Concern Grows Over Palestinian Minor Held by Zionists
AL-JALAZUN REFUGEE CAMP, Palestine (AFP) – Palestinian teenager Amal Nakhleh’s first name means “hope” in Arabic, but his parents are in despair because he is chronically ill and one of the few minors held without charge by the Zionist regime.
“Since his arrest last year I have only seen him twice, including last week when he told me he wanted to go on hunger strike,” journalist Moammar Nakhleh said of his 17-year-old son.
“This scares me because he is already very weak,” from myasthenia, a rare neuromuscular disease, and underwent surgery in 2020 to have a tumor removed from his rib cage, Nakhleh said.
Zionist regime authorities accuse Amal of throwing stones at occupation troops and have held him for a year in so-called administrative detention. The practice allows for suspects to be detained without charge for renewable six-month terms while investigations are ongoing.
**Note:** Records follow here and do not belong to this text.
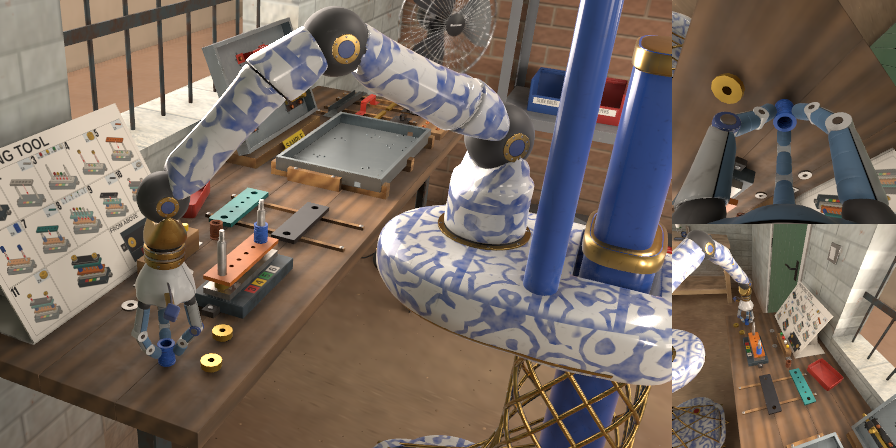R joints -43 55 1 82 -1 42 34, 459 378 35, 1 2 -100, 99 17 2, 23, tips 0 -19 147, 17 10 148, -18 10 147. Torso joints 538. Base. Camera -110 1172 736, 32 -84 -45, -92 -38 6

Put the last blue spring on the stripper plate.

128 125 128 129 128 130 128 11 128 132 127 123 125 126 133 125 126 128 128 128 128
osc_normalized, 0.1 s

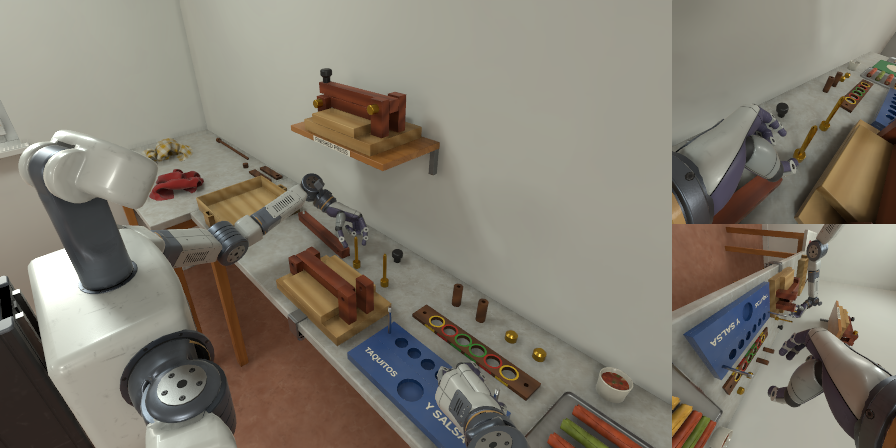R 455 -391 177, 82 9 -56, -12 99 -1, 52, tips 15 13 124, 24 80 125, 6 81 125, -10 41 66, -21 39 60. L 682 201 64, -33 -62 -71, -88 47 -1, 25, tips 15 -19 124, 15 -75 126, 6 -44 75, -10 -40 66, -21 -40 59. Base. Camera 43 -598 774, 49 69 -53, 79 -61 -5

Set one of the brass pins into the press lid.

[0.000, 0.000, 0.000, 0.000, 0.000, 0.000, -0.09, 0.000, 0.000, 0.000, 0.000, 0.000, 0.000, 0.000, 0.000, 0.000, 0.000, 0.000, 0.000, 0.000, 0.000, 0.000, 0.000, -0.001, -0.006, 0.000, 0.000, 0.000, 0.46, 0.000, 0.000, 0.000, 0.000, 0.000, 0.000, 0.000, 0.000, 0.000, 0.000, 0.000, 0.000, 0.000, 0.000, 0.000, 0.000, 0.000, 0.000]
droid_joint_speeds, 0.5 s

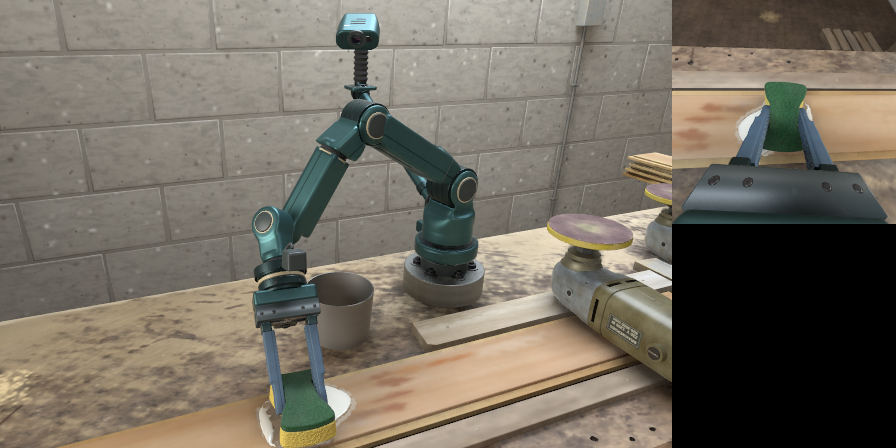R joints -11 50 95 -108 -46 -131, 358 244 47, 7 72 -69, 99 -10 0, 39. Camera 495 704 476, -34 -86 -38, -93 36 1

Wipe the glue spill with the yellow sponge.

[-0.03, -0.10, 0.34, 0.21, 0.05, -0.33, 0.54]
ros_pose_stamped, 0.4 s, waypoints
Amal faces a new hearing Monday, and his father is worried that his detention could be renewed.
Administrative detention has been criticized by the Palestinians, human rights groups and foreign governments, who charge that the occupying regime abuses it.
Leading Israeli newspaper Haaretz joined the fray days ago with an editorial entitled “Enough with administrative detentions”.
“It’s time for Israel to learn to forgo this undemocratic, corrupt practice of unlimited administrative detention, without evidence or charges that can be refuted,” Haaretz said.
The editorial highlighted the case of Hisham Abu Hawash, one of more than 450 Palestinians held for more than a year in administrative detention by the occupying regime.
Six teenagers are among these prisoners, according to the Israeli human rights group Hamoked.
Tuesday’s editorial came as Abu Hawash, a 40-year-old Palestinian, ended a 141-day hunger strike after the Zionist regime agreed to his eventual release.
The deal proposed to Abu Hawash, a father of five, stipulates that his detention will not be extended beyond February 26, in return for his ending his fast.
“If the regime had evidence against Abu Hawash, it should have charged him. If not, it had to release him immediately,” Haaretz said.
According to the paper, military prosecutors “had no unclassified evidence on which to draft an indictment to present to a military court” in the Abu Hawash case.